Thank you so much for that thoughtful response. A few things jumped out. When you write “is everything about the mind and our theory of mind a post-hoc narrative with no causative connection to how we map inputs to outputs?” I take your point to be that we really don’t know much about how the mind works, or about the brain-mind connection. That sounds right to me. I also agree that the brain-mind model is culturally bound; even more so the claim that the brain “erects a mind.” Still, a striking metaphor.
But I don’t think I agree that the claim that humans are intrinsically attracted to likeness is culturally bound. I’m not an anthropologist or a linguist, but I strongly suggest that likenesses, and specifically likenesses of non-human things or beings to human, are pretty universal features of human cultures. I think of the Lascaux cave paintings, totem poles from the Pacific northwest, Homeric similes, etc. Children don’t need to be taught to see horsies in the clouds. And that we really know next to nothing about how or why the brain or mind or awareness or whatever you call it sees and seizes on and derives value from such likenesses is really my point. We don’t know ourselves very well, so we should be very cautious and skeptical about identifying something else as just like us.

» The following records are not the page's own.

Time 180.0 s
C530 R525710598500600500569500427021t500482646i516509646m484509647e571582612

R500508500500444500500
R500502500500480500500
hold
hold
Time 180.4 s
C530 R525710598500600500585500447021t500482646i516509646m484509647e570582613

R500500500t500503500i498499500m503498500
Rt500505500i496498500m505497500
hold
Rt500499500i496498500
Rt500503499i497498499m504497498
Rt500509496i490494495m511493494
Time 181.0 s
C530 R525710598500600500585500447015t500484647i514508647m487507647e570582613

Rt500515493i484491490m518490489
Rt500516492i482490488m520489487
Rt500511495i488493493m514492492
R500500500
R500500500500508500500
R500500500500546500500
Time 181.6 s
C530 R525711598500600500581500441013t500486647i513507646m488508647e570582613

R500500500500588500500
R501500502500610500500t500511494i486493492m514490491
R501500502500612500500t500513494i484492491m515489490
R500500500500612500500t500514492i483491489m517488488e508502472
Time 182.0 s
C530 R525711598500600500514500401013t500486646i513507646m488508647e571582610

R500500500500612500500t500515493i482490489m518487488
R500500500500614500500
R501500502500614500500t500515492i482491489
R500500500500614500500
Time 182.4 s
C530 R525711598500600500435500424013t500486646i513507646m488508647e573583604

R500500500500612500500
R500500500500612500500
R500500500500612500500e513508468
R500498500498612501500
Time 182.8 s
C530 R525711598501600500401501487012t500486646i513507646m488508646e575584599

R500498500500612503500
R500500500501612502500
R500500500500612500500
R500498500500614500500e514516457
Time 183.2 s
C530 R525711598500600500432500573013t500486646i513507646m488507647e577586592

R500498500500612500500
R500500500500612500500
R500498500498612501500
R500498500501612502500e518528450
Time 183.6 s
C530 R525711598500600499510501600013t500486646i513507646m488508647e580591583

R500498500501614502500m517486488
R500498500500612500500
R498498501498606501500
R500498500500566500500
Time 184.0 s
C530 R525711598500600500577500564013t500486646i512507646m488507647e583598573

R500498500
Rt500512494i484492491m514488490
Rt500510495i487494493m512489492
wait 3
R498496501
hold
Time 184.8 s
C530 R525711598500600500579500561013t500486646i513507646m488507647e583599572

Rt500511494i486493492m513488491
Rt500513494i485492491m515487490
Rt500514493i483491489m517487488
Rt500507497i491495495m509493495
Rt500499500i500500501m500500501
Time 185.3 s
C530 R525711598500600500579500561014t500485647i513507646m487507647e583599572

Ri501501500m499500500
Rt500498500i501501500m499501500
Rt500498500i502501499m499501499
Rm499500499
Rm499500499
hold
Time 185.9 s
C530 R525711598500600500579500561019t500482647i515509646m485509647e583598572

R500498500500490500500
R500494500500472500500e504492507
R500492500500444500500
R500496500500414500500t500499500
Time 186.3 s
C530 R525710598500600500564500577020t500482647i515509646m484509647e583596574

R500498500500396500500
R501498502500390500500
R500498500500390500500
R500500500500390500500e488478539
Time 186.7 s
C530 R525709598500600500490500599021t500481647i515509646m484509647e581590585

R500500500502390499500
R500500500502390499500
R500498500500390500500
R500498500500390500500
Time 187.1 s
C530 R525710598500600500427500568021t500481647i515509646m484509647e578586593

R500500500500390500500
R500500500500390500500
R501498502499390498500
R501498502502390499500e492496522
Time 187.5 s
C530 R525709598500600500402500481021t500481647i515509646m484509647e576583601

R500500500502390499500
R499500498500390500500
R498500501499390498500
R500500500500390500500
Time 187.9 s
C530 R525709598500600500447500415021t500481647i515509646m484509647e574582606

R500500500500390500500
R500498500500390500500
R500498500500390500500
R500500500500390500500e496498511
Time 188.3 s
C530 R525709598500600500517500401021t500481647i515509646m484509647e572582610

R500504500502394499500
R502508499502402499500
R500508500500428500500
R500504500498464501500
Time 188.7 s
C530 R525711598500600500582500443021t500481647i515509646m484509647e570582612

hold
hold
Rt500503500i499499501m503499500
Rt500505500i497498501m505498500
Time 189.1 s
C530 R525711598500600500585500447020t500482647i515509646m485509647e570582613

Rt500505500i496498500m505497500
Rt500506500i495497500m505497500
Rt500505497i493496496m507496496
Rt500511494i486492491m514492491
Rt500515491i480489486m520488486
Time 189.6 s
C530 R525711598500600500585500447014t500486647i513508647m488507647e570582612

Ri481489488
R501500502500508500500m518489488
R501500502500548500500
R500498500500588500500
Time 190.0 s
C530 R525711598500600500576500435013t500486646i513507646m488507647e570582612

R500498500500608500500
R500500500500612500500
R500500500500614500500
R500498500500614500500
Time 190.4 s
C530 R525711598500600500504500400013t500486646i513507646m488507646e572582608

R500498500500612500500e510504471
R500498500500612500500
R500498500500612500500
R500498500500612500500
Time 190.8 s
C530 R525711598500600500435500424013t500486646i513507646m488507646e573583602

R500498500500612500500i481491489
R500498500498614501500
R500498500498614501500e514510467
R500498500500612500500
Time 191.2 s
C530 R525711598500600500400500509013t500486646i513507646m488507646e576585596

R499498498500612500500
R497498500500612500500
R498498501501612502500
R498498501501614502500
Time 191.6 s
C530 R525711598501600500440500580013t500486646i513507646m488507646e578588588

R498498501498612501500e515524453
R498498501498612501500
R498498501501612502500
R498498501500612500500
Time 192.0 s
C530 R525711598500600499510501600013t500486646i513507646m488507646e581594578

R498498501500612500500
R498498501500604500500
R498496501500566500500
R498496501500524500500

I’m sure there will be extremely useful things that’ll be done by people far more brilliant than me using A.I. as a tool. I just wait for the day when I can type the prompt, “Give me a new album in the style of King Crimson circa 1973” or “Create for me a film starring Abbott and Costello where they team up with Martin Luther King Jr. to battle zombie plumbers on the Moon.”
“Give me that second film with that first album as its soundtrack.”